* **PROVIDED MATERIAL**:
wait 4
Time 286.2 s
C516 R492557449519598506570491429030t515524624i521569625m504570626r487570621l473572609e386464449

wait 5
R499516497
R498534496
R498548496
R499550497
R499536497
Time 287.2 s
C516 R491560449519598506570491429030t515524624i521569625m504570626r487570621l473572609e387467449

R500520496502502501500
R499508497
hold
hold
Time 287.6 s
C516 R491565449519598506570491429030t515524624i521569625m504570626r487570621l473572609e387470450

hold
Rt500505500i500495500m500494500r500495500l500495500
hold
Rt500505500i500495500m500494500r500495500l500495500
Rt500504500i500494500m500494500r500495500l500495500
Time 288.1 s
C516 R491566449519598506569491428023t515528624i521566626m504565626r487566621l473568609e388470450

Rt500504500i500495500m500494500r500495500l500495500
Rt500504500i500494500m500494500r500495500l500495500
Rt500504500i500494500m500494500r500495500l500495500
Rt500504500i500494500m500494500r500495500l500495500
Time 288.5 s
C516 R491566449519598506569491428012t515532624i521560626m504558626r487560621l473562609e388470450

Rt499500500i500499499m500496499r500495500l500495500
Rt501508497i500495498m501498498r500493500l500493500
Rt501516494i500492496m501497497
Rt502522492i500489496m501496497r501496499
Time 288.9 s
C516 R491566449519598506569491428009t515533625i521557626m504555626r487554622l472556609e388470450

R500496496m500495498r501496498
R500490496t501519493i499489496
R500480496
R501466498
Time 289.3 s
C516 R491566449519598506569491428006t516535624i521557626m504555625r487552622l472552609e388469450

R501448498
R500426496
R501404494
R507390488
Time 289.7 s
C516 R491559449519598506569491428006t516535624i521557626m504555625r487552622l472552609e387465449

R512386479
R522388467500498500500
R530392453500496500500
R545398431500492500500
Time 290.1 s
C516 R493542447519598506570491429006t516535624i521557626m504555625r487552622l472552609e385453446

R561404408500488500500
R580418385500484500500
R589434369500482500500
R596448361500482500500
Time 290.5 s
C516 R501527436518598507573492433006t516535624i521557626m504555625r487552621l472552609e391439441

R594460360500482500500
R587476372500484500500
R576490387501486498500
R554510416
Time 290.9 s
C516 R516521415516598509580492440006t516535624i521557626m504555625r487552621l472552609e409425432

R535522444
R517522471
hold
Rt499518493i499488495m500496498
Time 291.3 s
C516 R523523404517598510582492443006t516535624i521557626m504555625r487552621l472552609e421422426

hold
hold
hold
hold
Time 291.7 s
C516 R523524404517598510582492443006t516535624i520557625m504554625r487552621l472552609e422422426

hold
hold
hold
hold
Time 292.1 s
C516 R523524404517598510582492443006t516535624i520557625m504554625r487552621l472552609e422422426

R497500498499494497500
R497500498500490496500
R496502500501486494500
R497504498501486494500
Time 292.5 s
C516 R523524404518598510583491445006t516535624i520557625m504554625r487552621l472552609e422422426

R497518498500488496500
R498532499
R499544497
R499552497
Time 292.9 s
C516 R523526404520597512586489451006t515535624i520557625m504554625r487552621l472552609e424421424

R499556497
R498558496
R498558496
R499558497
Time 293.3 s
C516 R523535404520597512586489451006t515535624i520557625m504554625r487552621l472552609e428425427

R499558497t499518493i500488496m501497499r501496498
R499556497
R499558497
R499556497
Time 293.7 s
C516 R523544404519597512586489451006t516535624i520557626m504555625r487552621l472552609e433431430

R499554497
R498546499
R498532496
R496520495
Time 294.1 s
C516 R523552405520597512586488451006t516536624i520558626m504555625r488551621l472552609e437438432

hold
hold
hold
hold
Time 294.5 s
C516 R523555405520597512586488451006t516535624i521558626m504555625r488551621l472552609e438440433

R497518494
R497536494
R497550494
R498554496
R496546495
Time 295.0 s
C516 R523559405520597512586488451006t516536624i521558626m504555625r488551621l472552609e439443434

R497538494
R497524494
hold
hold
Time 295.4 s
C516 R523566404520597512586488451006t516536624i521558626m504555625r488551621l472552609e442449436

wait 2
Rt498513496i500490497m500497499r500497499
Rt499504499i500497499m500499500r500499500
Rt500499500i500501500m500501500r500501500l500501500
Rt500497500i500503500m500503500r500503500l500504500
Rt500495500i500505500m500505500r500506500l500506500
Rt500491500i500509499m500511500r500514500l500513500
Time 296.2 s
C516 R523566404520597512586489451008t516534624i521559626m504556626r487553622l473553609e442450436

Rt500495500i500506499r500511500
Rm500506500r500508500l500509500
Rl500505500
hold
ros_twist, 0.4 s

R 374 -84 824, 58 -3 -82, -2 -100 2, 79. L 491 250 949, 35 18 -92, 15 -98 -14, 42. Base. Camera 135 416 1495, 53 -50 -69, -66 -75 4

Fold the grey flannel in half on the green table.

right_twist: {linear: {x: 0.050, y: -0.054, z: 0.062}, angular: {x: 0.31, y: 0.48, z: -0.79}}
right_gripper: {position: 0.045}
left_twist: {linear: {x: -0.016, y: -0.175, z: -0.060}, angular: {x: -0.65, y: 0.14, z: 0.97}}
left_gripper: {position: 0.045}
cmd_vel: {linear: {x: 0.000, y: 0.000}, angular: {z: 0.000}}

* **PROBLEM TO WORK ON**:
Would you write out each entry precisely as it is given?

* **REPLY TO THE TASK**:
wait 4
Time 286.2 s
C516 R492557449519598506570491429030t515524624i521569625m504570626r487570621l473572609e386464449

wait 5
R499516497
R498534496
R498548496
R499550497
R499536497
Time 287.2 s
C516 R491560449519598506570491429030t515524624i521569625m504570626r487570621l473572609e387467449

R500520496502502501500
R499508497
hold
hold
Time 287.6 s
C516 R491565449519598506570491429030t515524624i521569625m504570626r487570621l473572609e387470450

hold
Rt500505500i500495500m500494500r500495500l500495500
hold
Rt500505500i500495500m500494500r500495500l500495500
Rt500504500i500494500m500494500r500495500l500495500
Time 288.1 s
C516 R491566449519598506569491428023t515528624i521566626m504565626r487566621l473568609e388470450

Rt500504500i500495500m500494500r500495500l500495500
Rt500504500i500494500m500494500r500495500l500495500
Rt500504500i500494500m500494500r500495500l500495500
Rt500504500i500494500m500494500r500495500l500495500
Time 288.5 s
C516 R491566449519598506569491428012t515532624i521560626m504558626r487560621l473562609e388470450

Rt499500500i500499499m500496499r500495500l500495500
Rt501508497i500495498m501498498r500493500l500493500
Rt501516494i500492496m501497497
Rt502522492i500489496m501496497r501496499
Time 288.9 s
C516 R491566449519598506569491428009t515533625i521557626m504555626r487554622l472556609e388470450

R500496496m500495498r501496498
R500490496t501519493i499489496
R500480496
R501466498
Time 289.3 s
C516 R491566449519598506569491428006t516535624i521557626m504555625r487552622l472552609e388469450

R501448498
R500426496
R501404494
R507390488
Time 289.7 s
C516 R491559449519598506569491428006t516535624i521557626m504555625r487552622l472552609e387465449

R512386479
R522388467500498500500
R530392453500496500500
R545398431500492500500
Time 290.1 s
C516 R493542447519598506570491429006t516535624i521557626m504555625r487552622l472552609e385453446

R561404408500488500500
R580418385500484500500
R589434369500482500500
R596448361500482500500
Time 290.5 s
C516 R501527436518598507573492433006t516535624i521557626m504555625r487552621l472552609e391439441

R594460360500482500500
R587476372500484500500
R576490387501486498500
R554510416
Time 290.9 s
C516 R516521415516598509580492440006t516535624i521557626m504555625r487552621l472552609e409425432

R535522444
R517522471
hold
Rt499518493i499488495m500496498
Time 291.3 s
C516 R523523404517598510582492443006t516535624i521557626m504555625r487552621l472552609e421422426

hold
hold
hold
hold
Time 291.7 s
C516 R523524404517598510582492443006t516535624i520557625m504554625r487552621l472552609e422422426

hold
hold
hold
hold
Time 292.1 s
C516 R523524404517598510582492443006t516535624i520557625m504554625r487552621l472552609e422422426

R497500498499494497500
R497500498500490496500
R496502500501486494500
R497504498501486494500
Time 292.5 s
C516 R523524404518598510583491445006t516535624i520557625m504554625r487552621l472552609e422422426

R497518498500488496500
R498532499
R499544497
R499552497
Time 292.9 s
C516 R523526404520597512586489451006t515535624i520557625m504554625r487552621l472552609e424421424

R499556497
R498558496
R498558496
R499558497
Time 293.3 s
C516 R523535404520597512586489451006t515535624i520557625m504554625r487552621l472552609e428425427

R499558497t499518493i500488496m501497499r501496498
R499556497
R499558497
R499556497
Time 293.7 s
C516 R523544404519597512586489451006t516535624i520557626m504555625r487552621l472552609e433431430

R499554497
R498546499
R498532496
R496520495
Time 294.1 s
C516 R523552405520597512586488451006t516536624i520558626m504555625r488551621l472552609e437438432

hold
hold
hold
hold
Time 294.5 s
C516 R523555405520597512586488451006t516535624i521558626m504555625r488551621l472552609e438440433

R497518494
R497536494
R497550494
R498554496
R496546495
Time 295.0 s
C516 R523559405520597512586488451006t516536624i521558626m504555625r488551621l472552609e439443434

R497538494
R497524494
hold
hold
Time 295.4 s
C516 R523566404520597512586488451006t516536624i521558626m504555625r488551621l472552609e442449436

wait 2
Rt498513496i500490497m500497499r500497499
Rt499504499i500497499m500499500r500499500
Rt500499500i500501500m500501500r500501500l500501500
Rt500497500i500503500m500503500r500503500l500504500
Rt500495500i500505500m500505500r500506500l500506500
Rt500491500i500509499m500511500r500514500l500513500
Time 296.2 s
C516 R523566404520597512586489451008t516534624i521559626m504556626r487553622l473553609e442450436

Rt500495500i500506499r500511500
Rm500506500r500508500l500509500
Rl500505500
hold
ros_twist, 0.4 s

R 374 -84 824, 58 -3 -82, -2 -100 2, 79. L 491 250 949, 35 18 -92, 15 -98 -14, 42. Base. Camera 135 416 1495, 53 -50 -69, -66 -75 4

Fold the grey flannel in half on the green table.

right_twist: {linear: {x: 0.050, y: -0.054, z: 0.062}, angular: {x: 0.31, y: 0.48, z: -0.79}}
right_gripper: {position: 0.045}
left_twist: {linear: {x: -0.016, y: -0.175, z: -0.060}, angular: {x: -0.65, y: 0.14, z: 0.97}}
left_gripper: {position: 0.045}
cmd_vel: {linear: {x: 0.000, y: 0.000}, angular: {z: 0.000}}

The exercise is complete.